Sambil membalik halaman novel yang dibacanya, Vio mendesah menatap lembaran soal matematika di hadapannya. Sejak bel istirahat selesai, Vio sudah berada di perpustakaan selama hampir satu jam pelajaran tapi belum ada satu soal pun yang sudah dia selesaikan.
“Vio?” Vio menoleh dan mendapati Fian mendekati mejanya.
“Kok jam segini ada di perpus?” tanya Fian sambil mendudukkan diri di samping Vio.
“Oh”, Vio meletakkan novelnya,”Jam pelajaran matematika kelasku kosong, makanya aku ke perpus buat ngerjain tugasnya”
Fian melirik lembar tugas di depan Vio,”Tapi kayaknya tugasmu belum selesai”
Vio tersipu malu,”Kebiasaan nih kalo di perpus, pasti jadi keasikan mbaca daripada ngerjain tugas”
‘TEEET!’
“Ah, udah ganti jam”, Fian melirik jam tangannya,”Kelasku di laboratorium biologi nih, kelasmu?”
“Matematikanya dua jam, jadi masih ada satu jam kosong”
Fian berdiri dan mengembalikan kursinya ke tempat semula,”Aku masuk kelas dulu ya”.
Vio mengangguk dan kembali menekuni novelnya. Sedetik kemudian dia teringat akan tugas matematikanya. Setelah agak lama berpikir, Vio meletakkan novelnya dan lebih memilih untuk mengerjakan tugasnya.
“Uh, baru soal nomor satu aja susahnya begini”, gerutu Vio dalam hati.
Sambil menguap, dengan malas ditekurinya angka-angka dan rumus yang tertera. Vio berusaha membuat dirinya terjaga dengan menepuk-nepuk pipinya sendiri sambil merutuki dirinya yang tiba-tiba mengantuk.
***
Dahi Vio mengernyit saat mengerjakan soal matematikanya yang terakhir. Vio merasa pernah mengerjakan soal tersebut tapi entah kenapa Vio tidak bisa mengingat satu huruf pun dari rumusnya. Tak sengaja ekor matanya menangkap plang kayu yang menunjukkan letak rak buku matematika.
Vio bangkit dari kursinya dan dengan enggan mencari-cari buku paket matematika yang dia akan dia gunakan untuk menyelesaikan soal terakhir. Semakin cepat dia menemukannya, semakin cepat tugasnya selesai.
“Hng?”
Vio mendekati rak yang berada di samping rak buku matematika. Dari sampul dan judul buku yang ada, Vio berkesimpulan bahwa rak itu berkategorikan sastra klasik. Sambil membawa buku matematika yang sudah ditemukannya, iseng-iseng Vio melihat satu per satu buku yang ada.
Setelah beberapa lama melihat-lihat, Vio berniat kembali ke mejanya untuk melanjutkan tugasnya. Tapi baru beberapa langkah dia berjalan, matanya menangkap satu buku yang menarik perhatiannya. Pelan-pelan diambilnya buku tersebut.
Warnanya yang tua dan bentuk bukunya yang unik mengingatkan Vio pada buku-buku ajaib yang sering muncul di komik-komik. Vio semakin heran saat dilihatnya buku itu tidak memiliki judul.
“Aneh”, batin Vio sambil mengelus-elus pinggiran buku yang ternyata memiliki ukiran indah. Rasa ketertarikannya membuat Vio ingin membuka-buka buku tersebut.
Karena dirasa mengganggu, Vio meletakkan buku matematika yang telah ditemukkannya ke rak buku terdekat. Dibukanya perlahan-lahan buku tersebut dengan penuh rasa ingin tahu.
“Kekuatan melihat?
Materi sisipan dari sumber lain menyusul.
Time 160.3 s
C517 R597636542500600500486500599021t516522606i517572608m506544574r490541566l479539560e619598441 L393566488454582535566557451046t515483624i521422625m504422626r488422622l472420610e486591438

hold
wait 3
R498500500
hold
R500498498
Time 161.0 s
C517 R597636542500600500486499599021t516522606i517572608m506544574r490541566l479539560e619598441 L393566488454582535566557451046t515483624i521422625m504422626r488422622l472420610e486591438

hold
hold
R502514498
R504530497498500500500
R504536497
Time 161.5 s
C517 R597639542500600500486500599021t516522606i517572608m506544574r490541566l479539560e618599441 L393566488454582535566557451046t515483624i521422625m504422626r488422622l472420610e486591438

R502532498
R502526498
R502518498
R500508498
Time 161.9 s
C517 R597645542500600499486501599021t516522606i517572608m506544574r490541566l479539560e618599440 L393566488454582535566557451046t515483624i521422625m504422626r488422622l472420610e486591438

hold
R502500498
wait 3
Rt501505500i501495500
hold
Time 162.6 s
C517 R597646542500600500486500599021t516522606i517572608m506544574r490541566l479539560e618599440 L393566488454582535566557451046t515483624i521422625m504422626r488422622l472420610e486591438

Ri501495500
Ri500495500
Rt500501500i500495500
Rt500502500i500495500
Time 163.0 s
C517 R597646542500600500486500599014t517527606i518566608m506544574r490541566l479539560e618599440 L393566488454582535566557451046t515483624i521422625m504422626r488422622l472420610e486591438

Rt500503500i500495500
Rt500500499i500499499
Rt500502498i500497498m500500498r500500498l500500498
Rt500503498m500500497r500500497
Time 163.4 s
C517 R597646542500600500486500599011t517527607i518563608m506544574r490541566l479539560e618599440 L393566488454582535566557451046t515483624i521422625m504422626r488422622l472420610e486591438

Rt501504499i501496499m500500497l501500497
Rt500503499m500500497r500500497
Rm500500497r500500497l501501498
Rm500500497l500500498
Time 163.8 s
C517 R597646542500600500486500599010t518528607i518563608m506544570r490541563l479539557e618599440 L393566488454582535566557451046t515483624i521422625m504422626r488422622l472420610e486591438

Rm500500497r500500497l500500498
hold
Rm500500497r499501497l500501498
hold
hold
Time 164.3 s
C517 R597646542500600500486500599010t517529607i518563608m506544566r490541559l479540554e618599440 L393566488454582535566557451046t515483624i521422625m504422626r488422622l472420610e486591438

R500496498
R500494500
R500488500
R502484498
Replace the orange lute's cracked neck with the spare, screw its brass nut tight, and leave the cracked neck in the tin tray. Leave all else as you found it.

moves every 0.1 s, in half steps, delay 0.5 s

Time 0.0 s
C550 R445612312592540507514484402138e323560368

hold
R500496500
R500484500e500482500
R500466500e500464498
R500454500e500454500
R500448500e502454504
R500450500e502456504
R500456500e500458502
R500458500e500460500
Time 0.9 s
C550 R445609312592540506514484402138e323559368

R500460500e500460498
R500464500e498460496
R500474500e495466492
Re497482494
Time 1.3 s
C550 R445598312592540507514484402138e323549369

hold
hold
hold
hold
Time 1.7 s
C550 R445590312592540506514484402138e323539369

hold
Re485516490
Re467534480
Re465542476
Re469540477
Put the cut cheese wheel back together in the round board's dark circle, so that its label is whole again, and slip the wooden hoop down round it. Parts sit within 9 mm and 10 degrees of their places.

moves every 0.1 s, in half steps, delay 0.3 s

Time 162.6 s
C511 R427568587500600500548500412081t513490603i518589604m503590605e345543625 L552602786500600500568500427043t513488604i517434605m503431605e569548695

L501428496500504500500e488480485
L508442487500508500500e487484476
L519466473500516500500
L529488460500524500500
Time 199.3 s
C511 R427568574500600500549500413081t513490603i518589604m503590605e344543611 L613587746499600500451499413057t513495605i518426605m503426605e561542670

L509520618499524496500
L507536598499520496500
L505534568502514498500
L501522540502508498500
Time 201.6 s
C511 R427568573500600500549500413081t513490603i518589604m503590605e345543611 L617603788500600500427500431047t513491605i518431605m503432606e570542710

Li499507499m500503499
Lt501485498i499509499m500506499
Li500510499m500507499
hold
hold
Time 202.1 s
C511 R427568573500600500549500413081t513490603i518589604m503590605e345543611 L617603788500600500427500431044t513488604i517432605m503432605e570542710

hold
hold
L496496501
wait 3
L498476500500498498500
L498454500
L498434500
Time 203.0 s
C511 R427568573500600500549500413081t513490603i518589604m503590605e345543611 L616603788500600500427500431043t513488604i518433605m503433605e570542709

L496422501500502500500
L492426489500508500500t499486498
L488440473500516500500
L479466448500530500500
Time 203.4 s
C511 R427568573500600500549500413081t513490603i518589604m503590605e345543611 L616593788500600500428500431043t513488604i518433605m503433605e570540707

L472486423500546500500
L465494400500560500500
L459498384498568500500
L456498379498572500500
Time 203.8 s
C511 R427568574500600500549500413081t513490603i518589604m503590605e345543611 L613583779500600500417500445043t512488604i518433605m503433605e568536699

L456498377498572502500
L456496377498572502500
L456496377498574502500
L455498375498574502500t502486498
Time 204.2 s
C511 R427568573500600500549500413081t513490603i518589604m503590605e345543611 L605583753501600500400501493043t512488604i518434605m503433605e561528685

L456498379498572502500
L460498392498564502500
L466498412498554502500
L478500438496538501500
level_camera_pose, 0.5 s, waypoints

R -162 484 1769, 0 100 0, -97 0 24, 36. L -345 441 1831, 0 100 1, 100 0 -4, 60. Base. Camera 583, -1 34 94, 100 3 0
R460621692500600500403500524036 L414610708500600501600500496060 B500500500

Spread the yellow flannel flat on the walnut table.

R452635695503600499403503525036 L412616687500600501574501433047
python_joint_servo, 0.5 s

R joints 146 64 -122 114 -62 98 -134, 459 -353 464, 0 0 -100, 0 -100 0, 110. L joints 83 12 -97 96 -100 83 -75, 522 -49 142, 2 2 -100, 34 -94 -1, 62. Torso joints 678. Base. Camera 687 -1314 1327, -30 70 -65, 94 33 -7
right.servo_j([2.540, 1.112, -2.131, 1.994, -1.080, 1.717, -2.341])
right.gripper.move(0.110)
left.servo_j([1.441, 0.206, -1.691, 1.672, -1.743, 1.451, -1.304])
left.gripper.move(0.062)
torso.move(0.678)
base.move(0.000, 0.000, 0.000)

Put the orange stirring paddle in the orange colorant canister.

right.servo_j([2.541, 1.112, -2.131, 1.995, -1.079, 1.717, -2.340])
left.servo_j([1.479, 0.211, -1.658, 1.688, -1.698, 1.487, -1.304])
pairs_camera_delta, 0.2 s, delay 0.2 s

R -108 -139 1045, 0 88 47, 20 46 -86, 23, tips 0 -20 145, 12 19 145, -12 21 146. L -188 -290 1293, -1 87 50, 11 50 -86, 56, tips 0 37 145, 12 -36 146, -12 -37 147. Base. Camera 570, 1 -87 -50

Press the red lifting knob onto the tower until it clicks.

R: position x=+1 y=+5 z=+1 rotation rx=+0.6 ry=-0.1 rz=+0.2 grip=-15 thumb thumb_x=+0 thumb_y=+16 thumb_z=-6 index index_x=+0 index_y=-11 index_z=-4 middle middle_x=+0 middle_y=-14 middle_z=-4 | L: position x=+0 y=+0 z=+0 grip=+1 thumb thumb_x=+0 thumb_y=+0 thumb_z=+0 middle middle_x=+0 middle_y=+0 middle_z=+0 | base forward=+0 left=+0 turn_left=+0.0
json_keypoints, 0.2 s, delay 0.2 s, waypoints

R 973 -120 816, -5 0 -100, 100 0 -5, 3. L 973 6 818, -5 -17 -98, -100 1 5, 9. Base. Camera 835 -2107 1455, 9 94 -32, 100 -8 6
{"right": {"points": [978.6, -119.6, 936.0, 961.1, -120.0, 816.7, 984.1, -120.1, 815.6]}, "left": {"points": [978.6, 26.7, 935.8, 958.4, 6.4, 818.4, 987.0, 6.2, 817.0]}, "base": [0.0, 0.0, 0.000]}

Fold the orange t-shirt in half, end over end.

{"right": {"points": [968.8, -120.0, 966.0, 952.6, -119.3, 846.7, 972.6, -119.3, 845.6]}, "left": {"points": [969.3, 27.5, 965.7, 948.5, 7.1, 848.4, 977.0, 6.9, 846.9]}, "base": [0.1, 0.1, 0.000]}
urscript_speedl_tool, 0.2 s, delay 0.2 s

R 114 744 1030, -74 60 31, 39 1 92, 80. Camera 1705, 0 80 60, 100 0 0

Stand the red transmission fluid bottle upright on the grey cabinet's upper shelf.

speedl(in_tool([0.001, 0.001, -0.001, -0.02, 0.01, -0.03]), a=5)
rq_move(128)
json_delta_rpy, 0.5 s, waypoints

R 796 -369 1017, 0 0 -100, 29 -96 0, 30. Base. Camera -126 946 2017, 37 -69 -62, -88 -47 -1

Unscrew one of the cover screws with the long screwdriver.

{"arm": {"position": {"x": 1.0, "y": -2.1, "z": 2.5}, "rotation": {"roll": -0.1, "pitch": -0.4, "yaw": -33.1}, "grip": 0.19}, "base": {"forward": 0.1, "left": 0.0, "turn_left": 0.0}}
Kekuatan mencipta?”
Vio membacanya sekilas dan beralih ke halaman lain.
“Kekuatan mengendalikan?”
Mata Vio berbinar-binar saat membaca isi buku tersebut. Buku tersebut seolah mengingatkannya pada buku yang menjelaskan tentang makhluk-makhluk aneh di dunia Harry Potter. Bedanya, buku ini menjelaskan tentang bermacam-macam kekuatan.
“Ada kekuatan yang mirip Avatar”, pikir Vio saat membaca beberapa halaman.
Vio kembali ke tiga halaman terdepan yang menjelaskan tentang kekuatan melihat, mencipta dan mengendalikan. Rasa penasarannya memuncak saat menyadari bahwa ketiga judul itu terlihat lebih istimewa dibanding judul-judul lainnya.
“Pengembara yang tersesat mencari jalannya. Selamatkan jiwa-jiwa yang terpencar sebelum terbelenggu para pengendali”
Dua kalimat yang barusan dibacanya disebutkan sebagai kunci menuju pintu pengendalian, yang merupakan satu dari tiga kekuatan terbaik dalam buku tersebut. Vio membacanya dengan senyum kecil.
“Pemilik kekuatan ini hanya perlu mengonsentrasikan pikirannya pada suatu benda untuk mengendalikannya”
Vio mengangguk-angguk dan melirik globe yang ada di atas lemari perpustakaan, tepat di dekat mejanya tadi. Meski menyadari bahwa hal tersebut tak mungkin terjadi, Vio dengan iseng mengonsentrasikan pikirannya pada globe itu supaya berputar.
‘WHURR! WHURR!’
Buku yang dipegang Vio seketika terjatuh. Dengan gugup Vio memperhatikan globe yang masih berputar tersebut. Dalam keadaan bingung dan kaget, Vio segera mengembalikan buku aneh tersebut ke tempatnya dan berlari ke mejanya setelah mengambil buku matematikanya.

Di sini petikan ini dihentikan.